Development of a Machine Learning-Based Predictive Model for Lung Metastasis in Patients With Ewing Sarcoma

Front Med (Lausanne). 2022 Apr 1:9:807382. doi: 10.3389/fmed.2022.807382. eCollection 2022.

Abstract

Background: This study aimed to develop and validate machine learning (ML)-based prediction models for lung metastasis (LM) in patients with Ewing sarcoma (ES), and to deploy the best model as an open access web tool.

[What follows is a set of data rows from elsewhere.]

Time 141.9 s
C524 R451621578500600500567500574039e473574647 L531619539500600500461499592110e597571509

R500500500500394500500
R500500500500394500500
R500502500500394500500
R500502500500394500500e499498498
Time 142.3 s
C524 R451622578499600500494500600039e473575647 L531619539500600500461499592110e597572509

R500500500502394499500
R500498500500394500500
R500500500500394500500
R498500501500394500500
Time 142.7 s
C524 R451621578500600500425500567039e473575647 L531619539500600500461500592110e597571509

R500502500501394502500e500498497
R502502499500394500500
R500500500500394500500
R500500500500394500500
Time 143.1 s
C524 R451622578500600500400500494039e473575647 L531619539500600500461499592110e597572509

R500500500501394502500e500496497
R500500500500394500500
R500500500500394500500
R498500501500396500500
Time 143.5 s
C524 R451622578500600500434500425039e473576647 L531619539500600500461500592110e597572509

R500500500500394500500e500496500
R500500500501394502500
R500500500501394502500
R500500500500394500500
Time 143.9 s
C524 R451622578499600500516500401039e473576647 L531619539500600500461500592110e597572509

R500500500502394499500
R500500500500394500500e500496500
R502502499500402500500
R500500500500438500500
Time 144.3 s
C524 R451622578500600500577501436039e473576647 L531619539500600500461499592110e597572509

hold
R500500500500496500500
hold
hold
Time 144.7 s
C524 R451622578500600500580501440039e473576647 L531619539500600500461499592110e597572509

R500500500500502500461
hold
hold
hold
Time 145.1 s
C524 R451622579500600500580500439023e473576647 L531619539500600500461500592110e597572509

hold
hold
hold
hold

Methods: We retrospectively analyzed data from the Surveillance Epidemiology and End Results (SEER) Database from 2010 to 2016 and from four medical institutions to develop and validate predictive models for LM in patients with ES. Patient data from the SEER database was used as the training group (n = 929). Using demographic and clinicopathologic variables six ML-based models for predicting LM were developed, and internally validated using 10-fold cross validation. All ML-based models were subsequently externally validated using multiple data from four medical institutions (the validation group, n = 51). The predictive power of the models was evaluated by the area under receiver operating characteristic curve (AUC). The best-performing model was used to produce an online tool for use by clinicians to identify ES patients at risk from lung metastasis, to improve decision making and optimize individual treatment.

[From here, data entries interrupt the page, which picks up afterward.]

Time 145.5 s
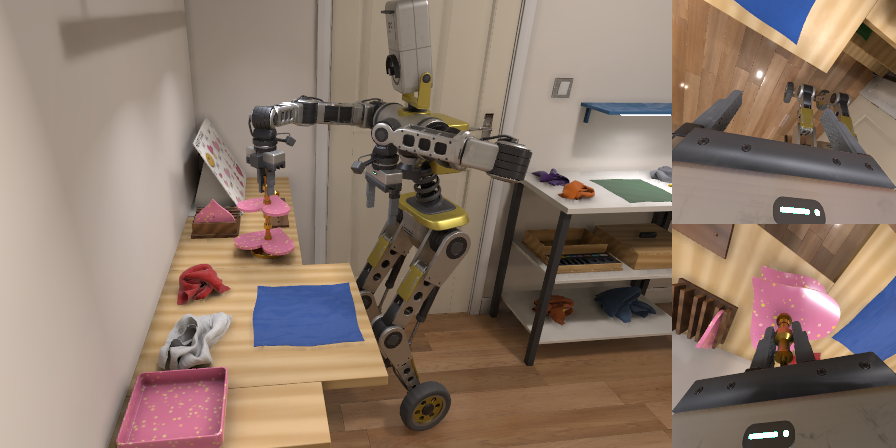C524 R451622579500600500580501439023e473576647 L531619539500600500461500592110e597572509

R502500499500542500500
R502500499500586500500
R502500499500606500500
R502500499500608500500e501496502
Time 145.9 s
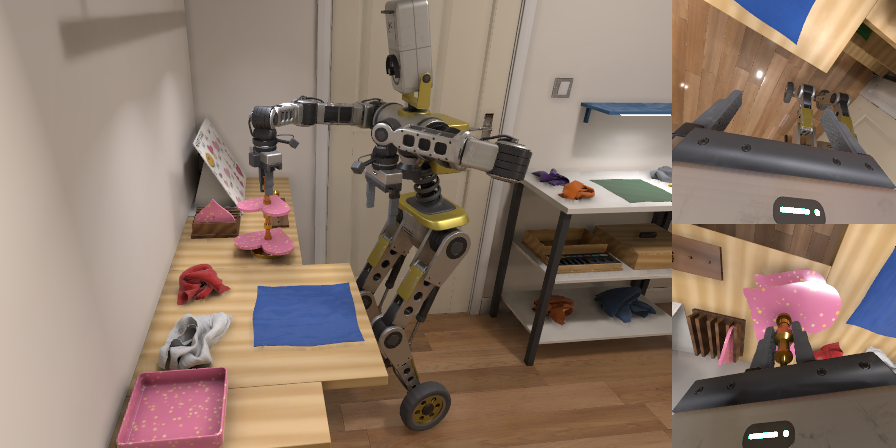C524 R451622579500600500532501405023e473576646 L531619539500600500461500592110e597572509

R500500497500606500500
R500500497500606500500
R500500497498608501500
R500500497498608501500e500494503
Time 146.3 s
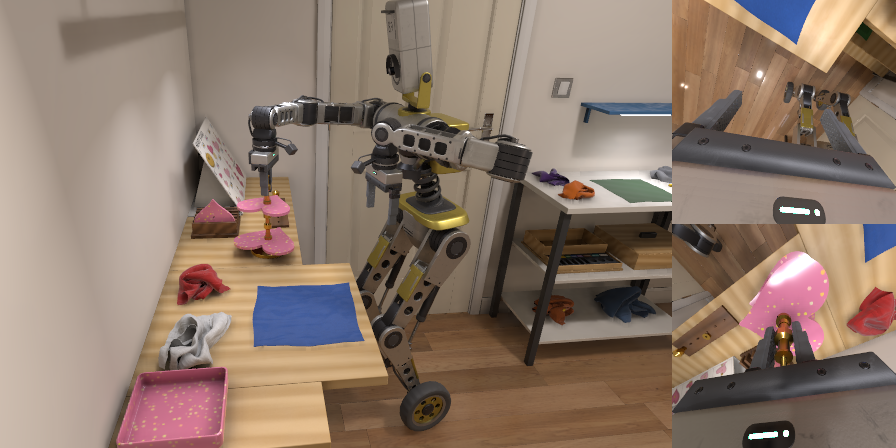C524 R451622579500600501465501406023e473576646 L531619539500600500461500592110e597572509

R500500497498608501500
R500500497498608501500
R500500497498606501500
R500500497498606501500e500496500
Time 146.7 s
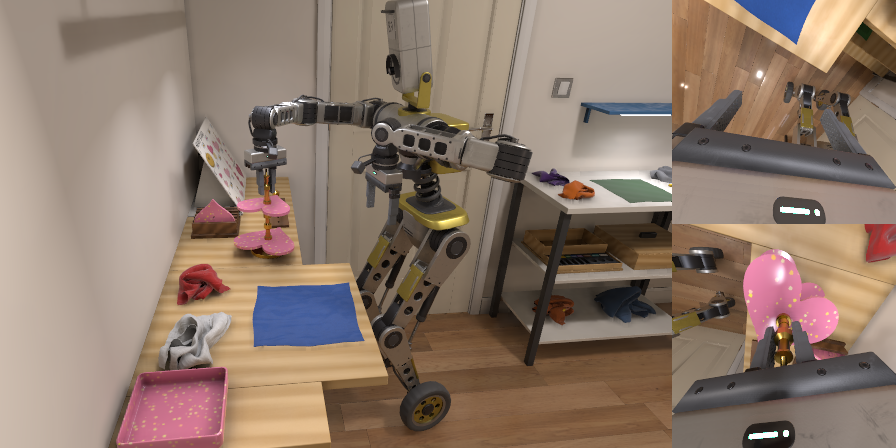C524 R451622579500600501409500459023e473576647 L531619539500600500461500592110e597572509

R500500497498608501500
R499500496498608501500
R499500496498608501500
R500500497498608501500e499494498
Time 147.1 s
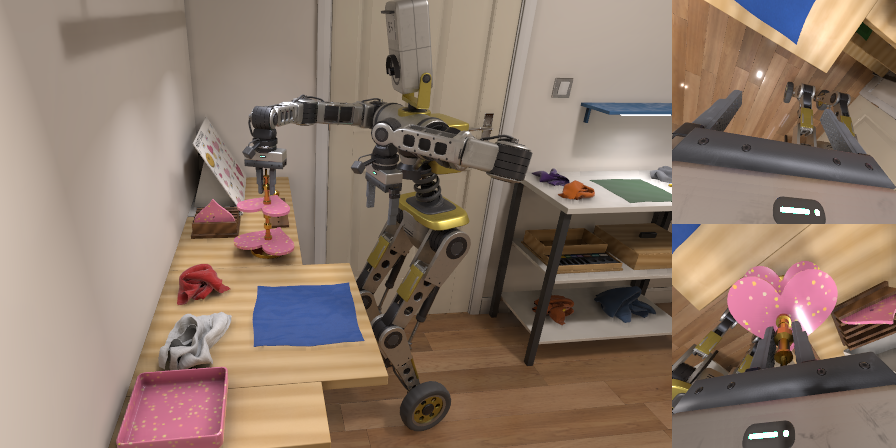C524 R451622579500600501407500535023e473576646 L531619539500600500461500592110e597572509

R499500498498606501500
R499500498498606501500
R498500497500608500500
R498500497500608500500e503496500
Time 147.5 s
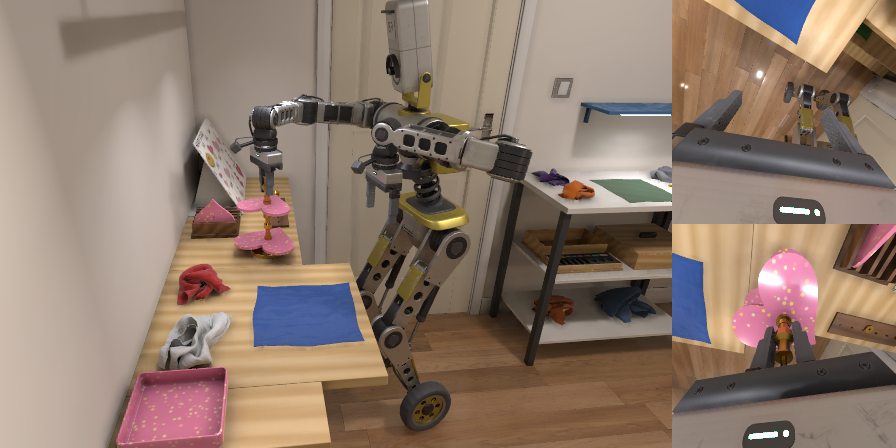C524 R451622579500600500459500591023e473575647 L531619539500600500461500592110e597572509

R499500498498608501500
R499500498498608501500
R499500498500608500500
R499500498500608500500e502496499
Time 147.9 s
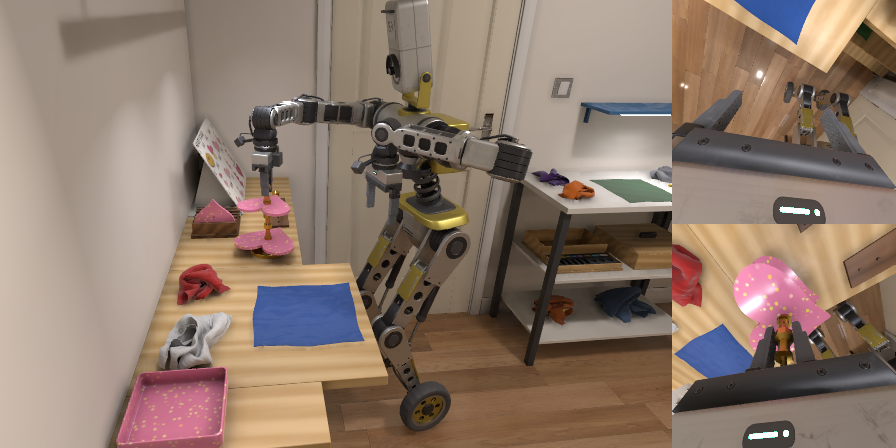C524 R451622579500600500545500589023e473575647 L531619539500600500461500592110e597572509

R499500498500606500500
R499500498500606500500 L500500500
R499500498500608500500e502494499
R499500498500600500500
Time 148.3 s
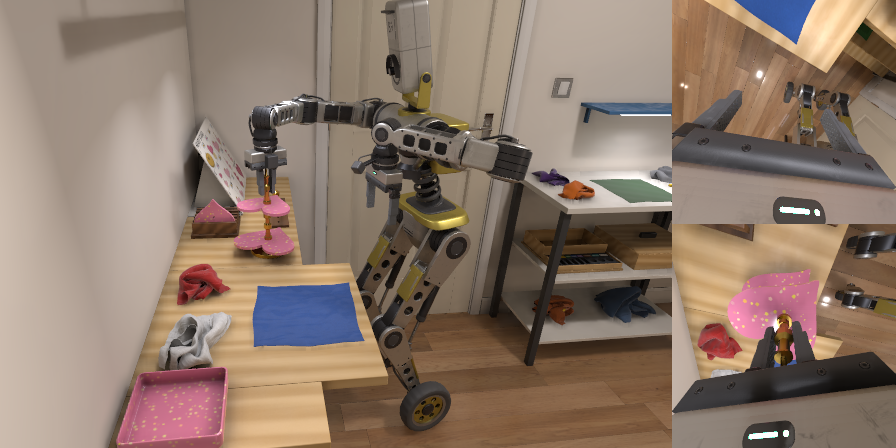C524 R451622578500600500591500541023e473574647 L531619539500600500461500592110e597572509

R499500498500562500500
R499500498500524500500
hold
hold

Results: The study cohort consisted of 929 patients from the SEER database and 51 patients from multiple medical centers, a total of 980 ES patients. Of these, 175 (18.8%) had lung metastasis. Multivariate logistic regression analysis was performed with survival time, T-stage, N-stage, surgery, and bone metastasis providing the independent predictive factors of LM. The AUC value of six predictive models ranged from 0.585 to 0.705. The Random Forest (RF) model (AUC = 0.705) using 4 variables was identified as the best predictive model of LM in ES patients and was employed to construct an online tool to assist clinicians in optimizing patient treatment. (https://share.streamlit.io/liuwencai123/es_lm/main/es_lm.py).

Conclusions: Machine learning were found to have utility for predicting LM in patients with Ewing sarcoma, and the RF model gave the best performance. The accessibility of the predictive model as a web-based tool offers clear opportunities for improving the personalized treatment of patients with ES.

Keywords: Ewing sarcoma; lung metastasis; machine learning algorithms; multicenter; web calculator.